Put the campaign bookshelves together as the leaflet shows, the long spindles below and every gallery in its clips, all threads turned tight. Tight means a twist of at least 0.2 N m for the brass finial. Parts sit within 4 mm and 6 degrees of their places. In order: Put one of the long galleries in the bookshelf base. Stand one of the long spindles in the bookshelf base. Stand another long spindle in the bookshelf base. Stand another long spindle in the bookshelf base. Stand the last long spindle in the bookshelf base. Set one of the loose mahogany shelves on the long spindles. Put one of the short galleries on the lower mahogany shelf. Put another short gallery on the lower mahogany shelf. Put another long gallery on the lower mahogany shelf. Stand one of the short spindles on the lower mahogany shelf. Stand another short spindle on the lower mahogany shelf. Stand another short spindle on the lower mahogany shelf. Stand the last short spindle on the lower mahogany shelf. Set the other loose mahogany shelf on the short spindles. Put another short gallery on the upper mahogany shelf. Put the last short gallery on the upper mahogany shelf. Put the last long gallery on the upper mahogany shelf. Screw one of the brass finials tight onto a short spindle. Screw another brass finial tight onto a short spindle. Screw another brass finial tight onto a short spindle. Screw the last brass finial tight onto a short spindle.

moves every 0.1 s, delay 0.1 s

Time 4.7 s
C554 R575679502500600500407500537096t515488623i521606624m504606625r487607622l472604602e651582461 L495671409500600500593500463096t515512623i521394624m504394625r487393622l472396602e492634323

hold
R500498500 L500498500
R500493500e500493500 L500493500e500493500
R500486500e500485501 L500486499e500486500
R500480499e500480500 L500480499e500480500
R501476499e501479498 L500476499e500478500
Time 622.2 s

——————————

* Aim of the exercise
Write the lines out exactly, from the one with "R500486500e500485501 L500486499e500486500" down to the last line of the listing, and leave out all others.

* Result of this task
R500486500e500485501 L500486499e500486500
R500480499e500480500 L500480499e500480500
R501476499e501479498 L500476499e500478500
Time 622.2 s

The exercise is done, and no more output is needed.